24 September

The Beauty Of Being Alone. When The Trees Say Nothing

by Jon Katz
Why I Love Being Alone

Why, I sometimes wonder, do I love being alone so much. And why, i wonder, do I need it so much. Today, Maria and I walked in the woods together for the first time in weeks – the summer was too hot, too many ticks, too many bugs.

The woods are beautiful and still again, and i am grateful to be back in them, walking with her and the dogs. Today, I was reflecting on being alone. In my life, it is necessary and wonderful to be all tied up in someone else, but being alone is still precious to me, a part of who I am.
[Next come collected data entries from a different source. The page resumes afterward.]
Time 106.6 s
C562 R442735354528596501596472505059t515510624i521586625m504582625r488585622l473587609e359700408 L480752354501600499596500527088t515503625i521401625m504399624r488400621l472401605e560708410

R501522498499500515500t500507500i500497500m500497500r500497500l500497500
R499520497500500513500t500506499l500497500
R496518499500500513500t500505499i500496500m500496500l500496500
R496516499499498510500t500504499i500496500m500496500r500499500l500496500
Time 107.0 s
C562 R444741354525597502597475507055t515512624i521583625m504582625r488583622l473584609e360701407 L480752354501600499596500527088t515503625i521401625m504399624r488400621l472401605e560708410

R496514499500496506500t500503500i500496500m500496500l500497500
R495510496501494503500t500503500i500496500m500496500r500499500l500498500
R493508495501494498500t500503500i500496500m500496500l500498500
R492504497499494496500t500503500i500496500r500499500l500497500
Today, I was reading from a beautiful new book about Thomas Merton, it is a collection of his writings on nature, and it is called When The Trees Say Nothing, it explained being alone in nature and being alone for me in a beautiful way.
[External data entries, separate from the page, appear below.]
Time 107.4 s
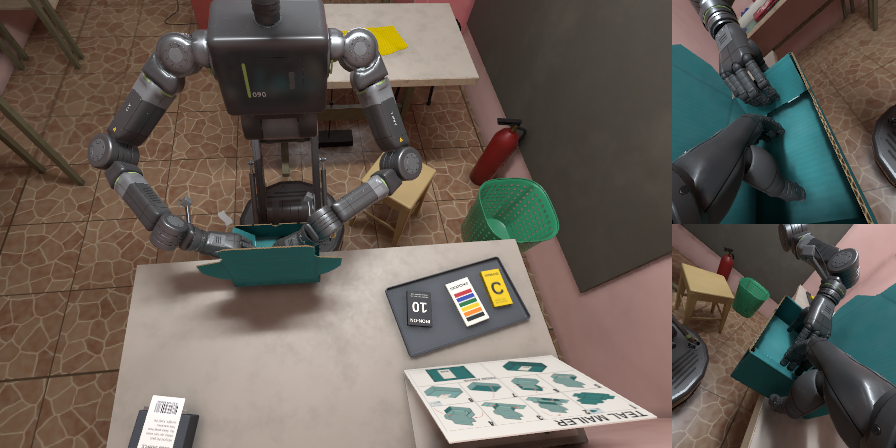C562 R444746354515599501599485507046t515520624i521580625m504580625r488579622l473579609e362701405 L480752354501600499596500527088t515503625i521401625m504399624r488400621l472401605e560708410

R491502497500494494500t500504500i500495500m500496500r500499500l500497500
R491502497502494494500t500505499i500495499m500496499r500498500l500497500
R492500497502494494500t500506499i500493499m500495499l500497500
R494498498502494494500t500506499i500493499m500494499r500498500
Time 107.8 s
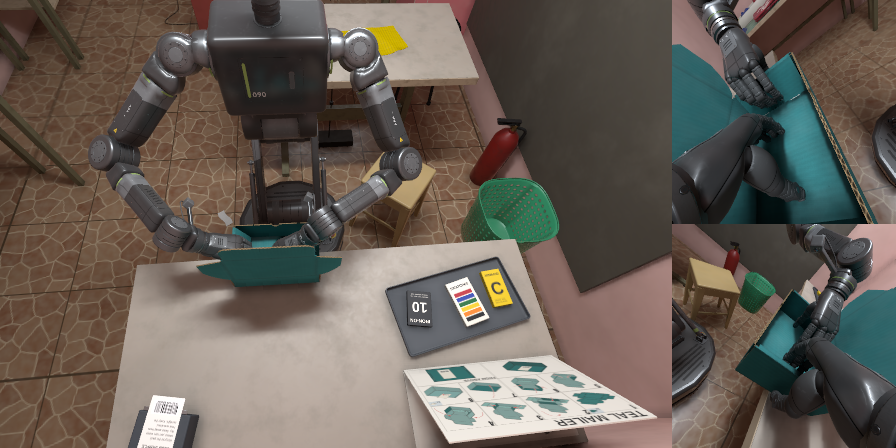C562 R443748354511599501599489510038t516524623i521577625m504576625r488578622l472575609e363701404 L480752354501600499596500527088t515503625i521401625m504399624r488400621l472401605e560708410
Why do I live alone?…I don’t know. In a sometimes mysterious way,” Merton wrote, “I am condemned to it…I cannot have enough of the hours of silence when nothing happens. When the clouds go by. When the trees say nothing. When the birds sing. I am completely addicted to the realization that just being there is enough, and to add something else is to mess it all up..I can only desire this absurd business of trees that say nothing, of birds that sing, or a field in which nothing happens (except perhaps that a fox comes and plays, or a deer passes by. This is crazy, it is lamentable, I am flawed, I am nuts. I can’t help it. Here I am, now.”
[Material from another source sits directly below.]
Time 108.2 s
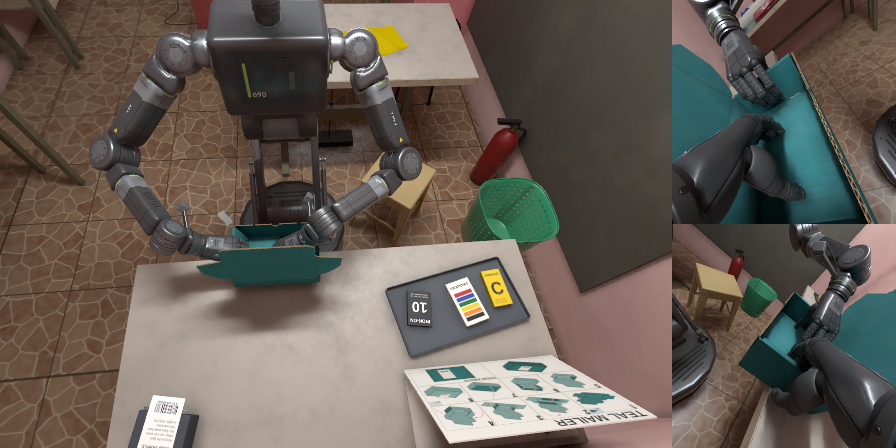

I love the honesty and acceptance of Merton’s writing about being alone.

Merton makes no excuses for it, it is just who he is. He was a Trappist Monk, he spent much of his time alone in a hermitage behind his monastery. He said he had no choice.

This is how I feel about me. I am crazy and lamentable, but I am condemned to being alone, I can’t help it, here I am, now.

Today, walking in the woods with my partner in life, I listened closely to the trees, as they said nothing. It was loud and eloquent. I loved the hole above the canopy, it seemed a portal to me of another place, I felt at one moment I was about to be shot through that hole and up into the universe. Maybe one day.

I was happy there, I can’t explain it. It felt like freedom to me.

I love being alone, when the trees say nothing.